Landslide buries houseThe changing Earth's surface affects society through landslides, land subsidence, floods and other natural hazards. These disasters can be both deadly and costly to society: the Thistle landslide was the most costly single landslide event in U.S. history with costs exceeding $400 million. Land began shifting in Thistle, Utah in 1983 because of groundwater buildup from heavy rains during the previous fall and the melting of deep snowpack from the winter. Within a few weeks, the landslide dammed the Spanish Fork River, destroying U.S. Highway 6 and the main line of the Denver and Rio Grande Western Railroad. The landslide dam caused flood waters to rise which in turn led to lead the inundation of the surrounding area. The town of Thistle was completely obliterated.[1]

Landslides occur in all 50 states and claim 25 - 50 lives a year. The U.S. National Research Council (Committee on Ground Failure Hazards, 1985) estimated that landslides cause between $1.6 billion and $3.2 billion in damage (rates adjusted for inflation) in the U.S. each year.[2]

Land subsidence also poses problems for society.
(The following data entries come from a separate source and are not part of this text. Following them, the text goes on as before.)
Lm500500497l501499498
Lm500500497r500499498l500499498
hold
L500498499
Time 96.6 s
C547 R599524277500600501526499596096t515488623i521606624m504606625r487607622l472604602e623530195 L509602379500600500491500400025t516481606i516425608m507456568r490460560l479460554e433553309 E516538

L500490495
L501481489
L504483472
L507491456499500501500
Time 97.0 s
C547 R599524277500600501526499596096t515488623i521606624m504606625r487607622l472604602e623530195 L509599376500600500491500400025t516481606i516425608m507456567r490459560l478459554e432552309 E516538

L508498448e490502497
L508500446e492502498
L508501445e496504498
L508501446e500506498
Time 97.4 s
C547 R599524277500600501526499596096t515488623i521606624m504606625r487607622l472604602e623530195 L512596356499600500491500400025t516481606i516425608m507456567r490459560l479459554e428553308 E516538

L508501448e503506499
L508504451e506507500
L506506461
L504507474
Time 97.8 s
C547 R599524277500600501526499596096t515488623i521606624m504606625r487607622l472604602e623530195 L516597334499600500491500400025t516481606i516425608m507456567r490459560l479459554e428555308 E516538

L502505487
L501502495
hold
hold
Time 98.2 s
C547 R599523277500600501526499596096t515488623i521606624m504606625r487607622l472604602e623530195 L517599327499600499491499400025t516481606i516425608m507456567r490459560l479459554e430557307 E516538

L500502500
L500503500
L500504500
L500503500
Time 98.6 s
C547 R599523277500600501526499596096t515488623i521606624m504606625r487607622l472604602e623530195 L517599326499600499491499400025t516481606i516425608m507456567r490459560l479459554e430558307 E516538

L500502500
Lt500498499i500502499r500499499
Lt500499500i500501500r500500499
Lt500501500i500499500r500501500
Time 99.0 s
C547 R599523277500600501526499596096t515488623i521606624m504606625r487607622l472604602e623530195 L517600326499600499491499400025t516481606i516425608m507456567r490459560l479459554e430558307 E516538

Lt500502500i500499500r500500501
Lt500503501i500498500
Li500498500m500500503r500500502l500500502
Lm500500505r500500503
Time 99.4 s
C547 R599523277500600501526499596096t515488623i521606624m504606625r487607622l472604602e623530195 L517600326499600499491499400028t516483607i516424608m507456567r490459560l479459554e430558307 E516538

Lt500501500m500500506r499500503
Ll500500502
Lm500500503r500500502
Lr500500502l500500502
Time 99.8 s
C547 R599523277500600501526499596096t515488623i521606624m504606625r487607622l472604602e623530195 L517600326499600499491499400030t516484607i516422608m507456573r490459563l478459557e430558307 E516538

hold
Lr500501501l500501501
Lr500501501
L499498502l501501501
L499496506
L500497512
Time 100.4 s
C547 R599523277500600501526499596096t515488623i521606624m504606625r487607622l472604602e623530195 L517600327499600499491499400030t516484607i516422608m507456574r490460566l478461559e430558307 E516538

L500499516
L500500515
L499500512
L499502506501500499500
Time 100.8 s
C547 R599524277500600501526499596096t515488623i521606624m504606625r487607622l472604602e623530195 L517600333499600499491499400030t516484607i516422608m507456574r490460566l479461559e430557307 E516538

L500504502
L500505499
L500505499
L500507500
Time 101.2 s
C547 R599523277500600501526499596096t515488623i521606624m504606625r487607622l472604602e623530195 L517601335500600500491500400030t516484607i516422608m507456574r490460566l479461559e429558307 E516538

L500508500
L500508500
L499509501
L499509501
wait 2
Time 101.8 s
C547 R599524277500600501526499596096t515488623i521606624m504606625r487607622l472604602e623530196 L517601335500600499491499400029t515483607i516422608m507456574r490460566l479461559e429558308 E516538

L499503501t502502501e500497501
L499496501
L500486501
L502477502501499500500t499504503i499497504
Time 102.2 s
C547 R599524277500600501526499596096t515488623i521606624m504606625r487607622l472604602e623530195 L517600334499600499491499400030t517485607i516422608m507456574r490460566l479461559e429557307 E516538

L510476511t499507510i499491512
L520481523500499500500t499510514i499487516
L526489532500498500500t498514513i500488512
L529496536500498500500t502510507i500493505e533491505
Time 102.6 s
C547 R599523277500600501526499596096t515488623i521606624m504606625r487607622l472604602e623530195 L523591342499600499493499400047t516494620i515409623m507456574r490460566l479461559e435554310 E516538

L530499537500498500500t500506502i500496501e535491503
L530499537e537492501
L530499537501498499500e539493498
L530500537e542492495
Parts of the city and port of Long Beach, California, suffered major problems due to rapid (up to 0.75 m yr-1) land subsidence related to extraction of oil from the underlying Wilmington oil field. Problems were caused by both inundation due to vertical motion and by horizontal strains on the sides of the subsidence bowl.

Total subsidence in Long Beach reached as much as 9 m before the land surface was stabilized by an integrated program of fluid injection to balance the extraction. The amount of subsidence at Long Beach was close to linearly proportional to the amount of petroleum extracted. Subsidence over petroleum extraction zones can also cause significant damage to extraction infrastructure itself, including expensive well failures.

Land subsidence in Winter Park, Florida  

The Lost Hills oil field in central California suffers rapid ground subsidence due to compaction of the oil reservoir. Click here for MPEG video of the Lost Hills oil field (5 MB). Monitoring the subsidence is essential for understanding the deformation of the reservoir rocks and for optimizing the operation of the oil field to mitigate the compaction. The rapid and time-varying subsidence at Lost Hills provides a strong signal for testing and measuring the error characteristics of several types of elevation change technologies, which can then be used for other applications.

The interaction between climate and tectonics can also affect society. The Great Flood of 1993 impacted 9 states, causing 48 deaths, and damaging or destroying at least 50,000 homes. Over 15 million acres of farmland were inundated and 54,000 people were evacuated from their homes. The total damage and costs from the Great Floods of 1993 exceeded $21 billion.[3]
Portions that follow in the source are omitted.